Yes, they are passed by reference by default in C#. All objects in C# are, except for value types. To be a little bit more precise, they're passed "by reference by value"; that is, the value of the variable that you see in your methods is a reference to the original object passed. This is a small semantic point, but one that can sometimes be important.
They are passed by value (as are all parameters that are neither ref nor out), but the value is a reference to the object, so they are effectively passed by reference.
Arrays in .NET are object on the heap, so you have a reference. That reference is passed by value, meaning that changes to the contents of the array will be seen by the caller, but reassigning the array won't:
void Foo(int[] data) {
data[0] = 1; // caller sees this
}
void Bar(int[] data) {
data = new int[20]; // but not this
}
If you add the ref modifier, the reference is passed by reference - and the caller would see either change above.

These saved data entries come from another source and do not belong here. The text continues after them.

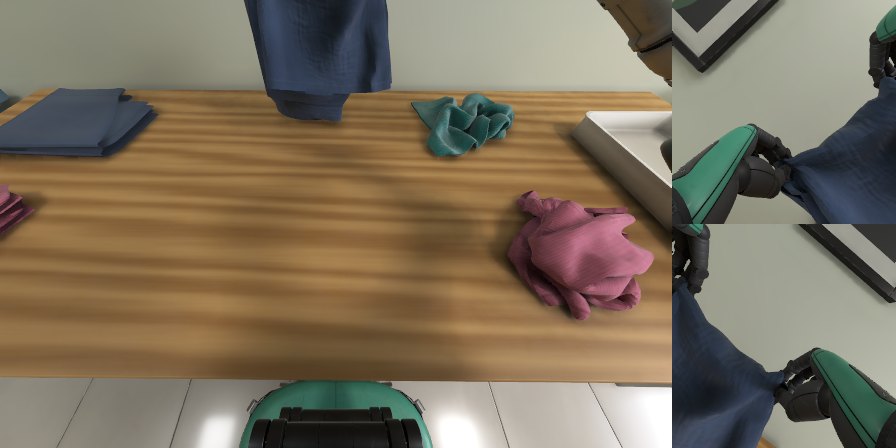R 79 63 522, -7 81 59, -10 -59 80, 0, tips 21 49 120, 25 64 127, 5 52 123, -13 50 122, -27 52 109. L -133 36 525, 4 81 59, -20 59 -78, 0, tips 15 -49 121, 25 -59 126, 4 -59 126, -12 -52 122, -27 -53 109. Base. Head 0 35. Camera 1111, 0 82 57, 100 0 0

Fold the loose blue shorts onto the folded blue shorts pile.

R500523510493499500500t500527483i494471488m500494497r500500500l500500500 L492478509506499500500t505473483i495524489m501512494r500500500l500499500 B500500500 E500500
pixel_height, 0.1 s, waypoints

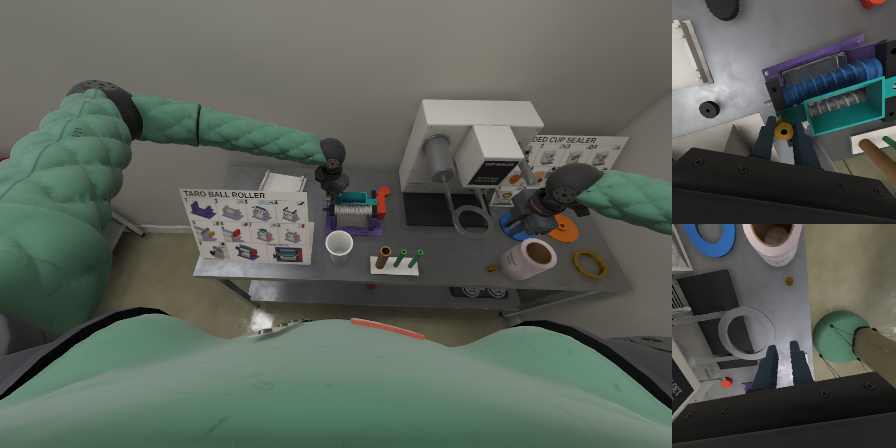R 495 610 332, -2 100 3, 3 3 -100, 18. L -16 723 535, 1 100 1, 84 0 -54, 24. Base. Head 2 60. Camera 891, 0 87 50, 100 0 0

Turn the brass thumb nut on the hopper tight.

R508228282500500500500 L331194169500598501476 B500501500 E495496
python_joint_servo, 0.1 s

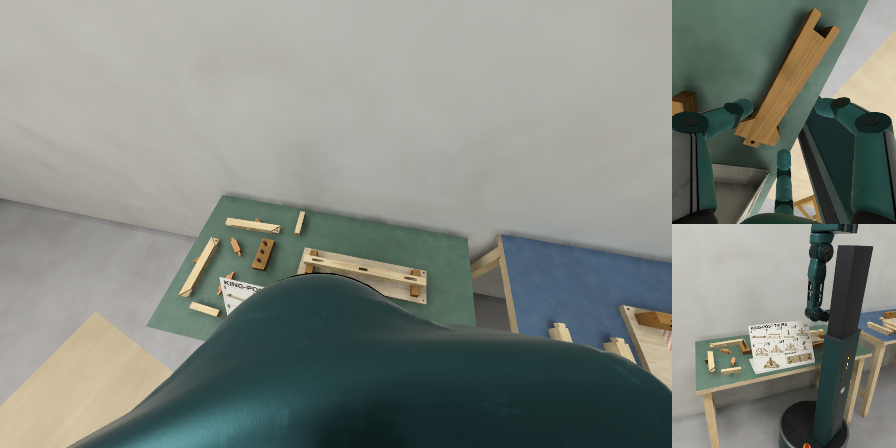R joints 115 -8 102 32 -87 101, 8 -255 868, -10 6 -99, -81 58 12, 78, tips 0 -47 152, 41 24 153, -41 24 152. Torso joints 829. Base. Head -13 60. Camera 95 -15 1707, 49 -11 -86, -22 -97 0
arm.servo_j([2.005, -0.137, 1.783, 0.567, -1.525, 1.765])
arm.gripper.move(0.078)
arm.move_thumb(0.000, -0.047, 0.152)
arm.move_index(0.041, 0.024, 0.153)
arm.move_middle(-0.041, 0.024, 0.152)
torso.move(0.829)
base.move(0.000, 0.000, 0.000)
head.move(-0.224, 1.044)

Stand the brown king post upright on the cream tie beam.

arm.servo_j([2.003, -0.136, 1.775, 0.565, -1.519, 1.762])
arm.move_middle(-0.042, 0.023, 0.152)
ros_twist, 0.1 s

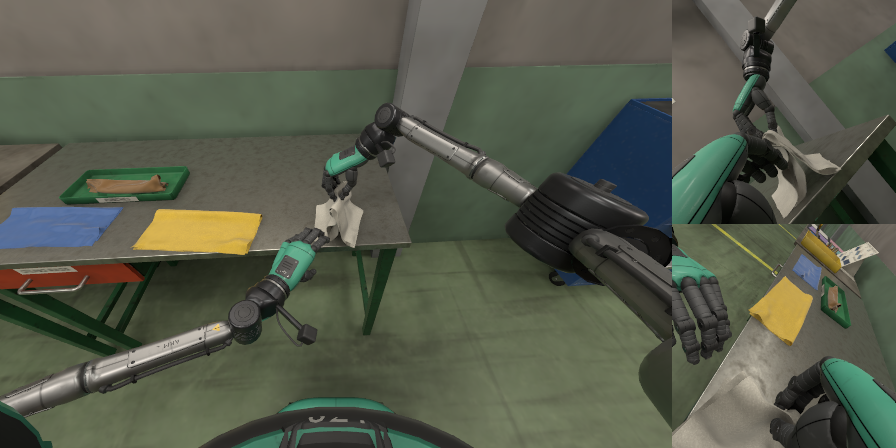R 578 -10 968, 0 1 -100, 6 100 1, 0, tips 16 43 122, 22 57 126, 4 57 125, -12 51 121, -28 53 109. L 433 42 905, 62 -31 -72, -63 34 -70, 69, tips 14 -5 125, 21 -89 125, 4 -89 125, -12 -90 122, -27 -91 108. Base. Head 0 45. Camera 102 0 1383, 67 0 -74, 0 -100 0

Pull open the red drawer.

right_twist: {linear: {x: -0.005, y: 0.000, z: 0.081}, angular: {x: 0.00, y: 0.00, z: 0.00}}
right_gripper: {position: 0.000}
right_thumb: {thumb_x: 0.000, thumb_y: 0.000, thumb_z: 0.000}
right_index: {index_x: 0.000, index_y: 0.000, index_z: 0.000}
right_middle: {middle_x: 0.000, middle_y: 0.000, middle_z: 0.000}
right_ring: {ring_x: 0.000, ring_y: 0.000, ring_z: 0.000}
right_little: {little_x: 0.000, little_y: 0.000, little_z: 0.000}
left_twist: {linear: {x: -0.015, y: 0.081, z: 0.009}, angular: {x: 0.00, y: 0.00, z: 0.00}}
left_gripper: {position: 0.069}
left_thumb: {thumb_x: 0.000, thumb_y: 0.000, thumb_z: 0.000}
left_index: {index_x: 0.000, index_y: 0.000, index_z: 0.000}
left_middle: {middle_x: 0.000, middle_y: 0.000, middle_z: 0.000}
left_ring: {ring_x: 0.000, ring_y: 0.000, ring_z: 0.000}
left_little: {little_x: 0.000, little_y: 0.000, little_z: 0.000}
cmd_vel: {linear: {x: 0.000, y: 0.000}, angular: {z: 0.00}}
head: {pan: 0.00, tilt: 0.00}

(1) No one explicitly answered the OP's question, so here goes:
No. Explicitly passing the array or list as a reference will not affect performance.
What the OP feared might be happening is avoided because the function is already operating on a reference (which was passed by value). The top answer nicely explains what this means, giving an Ikea way to answer the original question.
(2) Good advice for everyone:
Read Eric Lippert's advice on when/how to approach optimization. Premature optimization is the root of much evil.
(3) Important, not already mentioned:
Use cases that require passing anything - values or references - by reference are rare.
Doing so gives you extra ways to shoot yourself in the foot, which is why C# makes you use the "ref" keyword on the method call as well. Older (pre-Java) languages only made you indicate pass-by-reference on the method declaration. And this invited no end of problems. Java touts the fact that it doesn't let you do it at all.